Example iptables commands for --tproxy mode
Assuming 192.168.0.1 is the gateway and 192.168.0.100 is the computer whose
traffic you wish to intercept, first start up two arpspoof instances:
arpspoof -t 192.168.0.1 192.168.0.100
arpspoof -t 192.168.0.100 192.168.0.1
Disable reverse path filtering (again, be careful, lest you annoy a sysadmin):
sysctl -w net.ipv4.conf.all.rp_filter=0
Add a separate routing table for 'marked' packets which delivers them locally:
ip rule add fwmark 1 lookup 100
ip route add local default dev lo table 100
Add iptables rules which transparently proxy any incoming connections passing through the machine:
iptables -t mangle -N DIVERT
iptables -t mangle -A DIVERT -j MARK --set-mark 1
iptables -t mangle -A DIVERT -j ACCEPT
iptables -t mangle -A PREROUTING -p tcp -m socket -j DIVERT
iptables -t mangle -A PREROUTING -p tcp -j TPROXY --tproxy-mark 0x1/0x1 --on-port 8443
The transparent proxying configuration is tricky to set up, the Squid website
has some tips which are applicable. If possible, stick with --nat
mode.
As with --nat mode, you can replace iptables with ip6tables if you want
to use IPv6. You'll also need to pass the -6 flag to the ip command.

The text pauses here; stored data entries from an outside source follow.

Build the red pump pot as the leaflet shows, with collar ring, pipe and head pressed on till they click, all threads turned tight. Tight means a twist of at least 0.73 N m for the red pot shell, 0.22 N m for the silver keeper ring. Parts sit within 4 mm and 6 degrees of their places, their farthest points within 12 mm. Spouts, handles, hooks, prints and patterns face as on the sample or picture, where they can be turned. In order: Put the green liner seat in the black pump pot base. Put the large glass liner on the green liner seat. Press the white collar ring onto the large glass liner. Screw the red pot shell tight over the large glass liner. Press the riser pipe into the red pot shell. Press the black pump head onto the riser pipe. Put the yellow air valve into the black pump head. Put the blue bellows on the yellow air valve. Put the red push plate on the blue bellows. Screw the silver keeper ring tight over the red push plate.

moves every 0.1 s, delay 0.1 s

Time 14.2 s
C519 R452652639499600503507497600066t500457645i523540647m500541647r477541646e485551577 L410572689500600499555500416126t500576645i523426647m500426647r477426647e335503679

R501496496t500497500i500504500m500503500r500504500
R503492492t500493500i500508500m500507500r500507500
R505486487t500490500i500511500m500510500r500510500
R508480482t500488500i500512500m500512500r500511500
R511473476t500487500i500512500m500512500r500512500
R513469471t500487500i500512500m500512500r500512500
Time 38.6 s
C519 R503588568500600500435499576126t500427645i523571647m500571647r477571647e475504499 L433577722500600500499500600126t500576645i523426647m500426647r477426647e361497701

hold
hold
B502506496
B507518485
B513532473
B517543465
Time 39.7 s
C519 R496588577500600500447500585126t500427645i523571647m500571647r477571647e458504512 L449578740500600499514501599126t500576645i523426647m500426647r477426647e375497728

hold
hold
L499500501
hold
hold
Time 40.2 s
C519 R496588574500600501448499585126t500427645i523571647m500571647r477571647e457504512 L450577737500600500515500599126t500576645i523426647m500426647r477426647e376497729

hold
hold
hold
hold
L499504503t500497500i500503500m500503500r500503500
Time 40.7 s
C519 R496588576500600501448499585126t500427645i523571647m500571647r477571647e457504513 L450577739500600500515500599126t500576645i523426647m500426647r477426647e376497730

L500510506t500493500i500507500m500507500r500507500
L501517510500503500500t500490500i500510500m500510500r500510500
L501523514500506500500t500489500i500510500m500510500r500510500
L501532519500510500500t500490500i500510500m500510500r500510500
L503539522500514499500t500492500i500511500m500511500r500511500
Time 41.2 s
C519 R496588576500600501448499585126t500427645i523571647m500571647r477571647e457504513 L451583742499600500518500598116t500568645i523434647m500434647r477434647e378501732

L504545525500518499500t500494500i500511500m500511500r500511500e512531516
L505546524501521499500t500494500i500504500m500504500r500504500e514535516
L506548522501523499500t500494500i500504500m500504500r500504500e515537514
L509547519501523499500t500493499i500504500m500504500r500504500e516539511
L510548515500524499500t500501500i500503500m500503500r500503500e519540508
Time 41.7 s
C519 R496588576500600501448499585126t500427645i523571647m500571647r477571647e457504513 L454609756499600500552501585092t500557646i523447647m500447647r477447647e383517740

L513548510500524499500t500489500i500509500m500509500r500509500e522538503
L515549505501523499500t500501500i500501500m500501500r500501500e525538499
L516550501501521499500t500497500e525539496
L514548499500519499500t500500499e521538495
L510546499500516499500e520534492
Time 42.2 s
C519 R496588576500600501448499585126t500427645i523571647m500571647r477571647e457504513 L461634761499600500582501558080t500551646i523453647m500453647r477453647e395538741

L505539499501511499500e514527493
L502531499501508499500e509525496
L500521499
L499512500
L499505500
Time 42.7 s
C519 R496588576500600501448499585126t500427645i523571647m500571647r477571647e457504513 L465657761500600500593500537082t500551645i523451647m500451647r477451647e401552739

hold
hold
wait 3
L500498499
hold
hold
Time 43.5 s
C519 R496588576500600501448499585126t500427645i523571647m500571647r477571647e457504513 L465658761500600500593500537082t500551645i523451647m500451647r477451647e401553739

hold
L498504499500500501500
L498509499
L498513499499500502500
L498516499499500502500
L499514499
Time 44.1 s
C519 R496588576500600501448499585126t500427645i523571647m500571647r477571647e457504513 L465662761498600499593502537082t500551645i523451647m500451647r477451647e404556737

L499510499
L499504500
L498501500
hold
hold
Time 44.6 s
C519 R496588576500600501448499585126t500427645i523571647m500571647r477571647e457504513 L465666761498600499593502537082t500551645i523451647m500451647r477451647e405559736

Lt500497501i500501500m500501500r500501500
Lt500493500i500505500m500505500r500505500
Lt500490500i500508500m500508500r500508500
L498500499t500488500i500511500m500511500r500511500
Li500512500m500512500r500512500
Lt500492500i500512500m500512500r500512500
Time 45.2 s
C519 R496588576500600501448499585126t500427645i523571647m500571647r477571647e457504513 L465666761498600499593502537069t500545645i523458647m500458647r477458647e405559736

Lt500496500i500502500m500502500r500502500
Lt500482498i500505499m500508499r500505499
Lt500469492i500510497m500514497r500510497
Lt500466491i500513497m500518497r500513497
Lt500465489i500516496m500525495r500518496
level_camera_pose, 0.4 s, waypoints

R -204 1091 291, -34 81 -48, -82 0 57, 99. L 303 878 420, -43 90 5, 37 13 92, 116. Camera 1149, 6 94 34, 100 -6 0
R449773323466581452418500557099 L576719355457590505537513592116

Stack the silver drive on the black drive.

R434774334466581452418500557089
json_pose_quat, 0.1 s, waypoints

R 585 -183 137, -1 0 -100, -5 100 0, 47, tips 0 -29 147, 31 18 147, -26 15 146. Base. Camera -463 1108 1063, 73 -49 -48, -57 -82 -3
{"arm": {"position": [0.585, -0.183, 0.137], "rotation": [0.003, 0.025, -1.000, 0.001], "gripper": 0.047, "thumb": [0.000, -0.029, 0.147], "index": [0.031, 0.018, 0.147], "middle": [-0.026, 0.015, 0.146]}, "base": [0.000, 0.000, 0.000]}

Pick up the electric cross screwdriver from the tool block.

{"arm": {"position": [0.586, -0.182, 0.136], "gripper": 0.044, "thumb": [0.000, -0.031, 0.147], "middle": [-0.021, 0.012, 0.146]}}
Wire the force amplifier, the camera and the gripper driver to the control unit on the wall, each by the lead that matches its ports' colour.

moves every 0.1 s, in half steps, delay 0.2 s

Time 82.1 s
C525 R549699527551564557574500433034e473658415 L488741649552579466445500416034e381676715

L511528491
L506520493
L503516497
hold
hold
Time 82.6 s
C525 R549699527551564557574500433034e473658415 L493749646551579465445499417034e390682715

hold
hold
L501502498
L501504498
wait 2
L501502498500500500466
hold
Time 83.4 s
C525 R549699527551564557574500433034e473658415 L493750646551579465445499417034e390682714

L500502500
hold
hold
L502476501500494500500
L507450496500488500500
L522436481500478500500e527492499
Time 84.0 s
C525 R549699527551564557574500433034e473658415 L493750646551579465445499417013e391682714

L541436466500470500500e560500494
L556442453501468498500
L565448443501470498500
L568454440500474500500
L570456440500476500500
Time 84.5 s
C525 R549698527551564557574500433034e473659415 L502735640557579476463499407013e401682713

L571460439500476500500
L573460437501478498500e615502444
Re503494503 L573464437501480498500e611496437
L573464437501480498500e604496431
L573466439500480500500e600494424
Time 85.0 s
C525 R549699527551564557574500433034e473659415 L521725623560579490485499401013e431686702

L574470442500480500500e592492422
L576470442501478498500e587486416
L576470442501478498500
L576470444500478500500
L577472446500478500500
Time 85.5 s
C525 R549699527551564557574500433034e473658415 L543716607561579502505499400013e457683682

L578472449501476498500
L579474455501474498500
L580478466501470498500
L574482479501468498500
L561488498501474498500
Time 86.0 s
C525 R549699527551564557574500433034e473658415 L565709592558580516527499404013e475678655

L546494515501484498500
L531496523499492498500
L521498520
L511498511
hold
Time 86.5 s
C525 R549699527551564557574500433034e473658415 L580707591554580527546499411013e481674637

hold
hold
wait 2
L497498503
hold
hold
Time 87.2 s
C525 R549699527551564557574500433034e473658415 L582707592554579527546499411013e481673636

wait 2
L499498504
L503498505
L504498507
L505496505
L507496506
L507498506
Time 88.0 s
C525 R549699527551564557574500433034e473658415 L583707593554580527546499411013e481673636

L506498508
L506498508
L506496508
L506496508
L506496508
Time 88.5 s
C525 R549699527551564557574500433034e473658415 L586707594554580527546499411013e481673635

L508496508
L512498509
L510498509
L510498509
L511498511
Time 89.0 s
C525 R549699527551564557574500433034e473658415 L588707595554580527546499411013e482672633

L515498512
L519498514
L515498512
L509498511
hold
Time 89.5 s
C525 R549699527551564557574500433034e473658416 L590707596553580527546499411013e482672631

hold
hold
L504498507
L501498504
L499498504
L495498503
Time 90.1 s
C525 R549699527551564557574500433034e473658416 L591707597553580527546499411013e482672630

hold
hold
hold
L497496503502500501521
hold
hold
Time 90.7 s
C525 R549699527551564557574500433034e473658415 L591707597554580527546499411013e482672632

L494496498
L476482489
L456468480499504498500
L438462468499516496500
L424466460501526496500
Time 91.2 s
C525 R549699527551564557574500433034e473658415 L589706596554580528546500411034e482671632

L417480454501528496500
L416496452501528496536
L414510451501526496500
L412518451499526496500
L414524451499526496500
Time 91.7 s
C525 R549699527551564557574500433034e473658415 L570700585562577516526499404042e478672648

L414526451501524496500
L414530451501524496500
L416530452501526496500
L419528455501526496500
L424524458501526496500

Changing the rp_filter sysctl is not required for IPv6.
Certificate Hostname Mode
This is set to determine the value of the Common Name and Subject Alternative Name fields in the generated certificates.
--matching-hostname: use the same CN and SAN as the real certificate.--unmatching-hostname: use a CN which does not match the one in the real certificate.
Certificate Trust Mode
This is set to determine if the generate certificates are signed with the trusted certificate authority (whose certificate is installed on the phone) or the untrusted certificate authority (whose certificate is not installed on the phone).
--trusted--untrusted
Types of Vulnerability
For each combination of hostname and trust mode, if the client accepts a connection which the MITM tool has intercepted then the following vulnerability is present:
| Hostname Mode | Trust Mode | Vulnerability |
|---|---|---|
| matching | trusted | Client does not use certificate pinning. |
| matching | untrusted | Client uses a permissive X509TrustManager. |
| unmatching | trusted | Client uses a permissive HostnameVerifier. |
| unmatching | untrusted | Client performs no certificate validation. |
Dependencies
The following Java libraries are used by the tools:
- Soot
- Paddle (optional)
- Jedd (optional)
- JOpt Simple
- Bouncy Castle
- Java Native Access
License
The tools are available under Version 2.0 of the Apache License. The
full terms of the Apache License are available in the LICENSE file.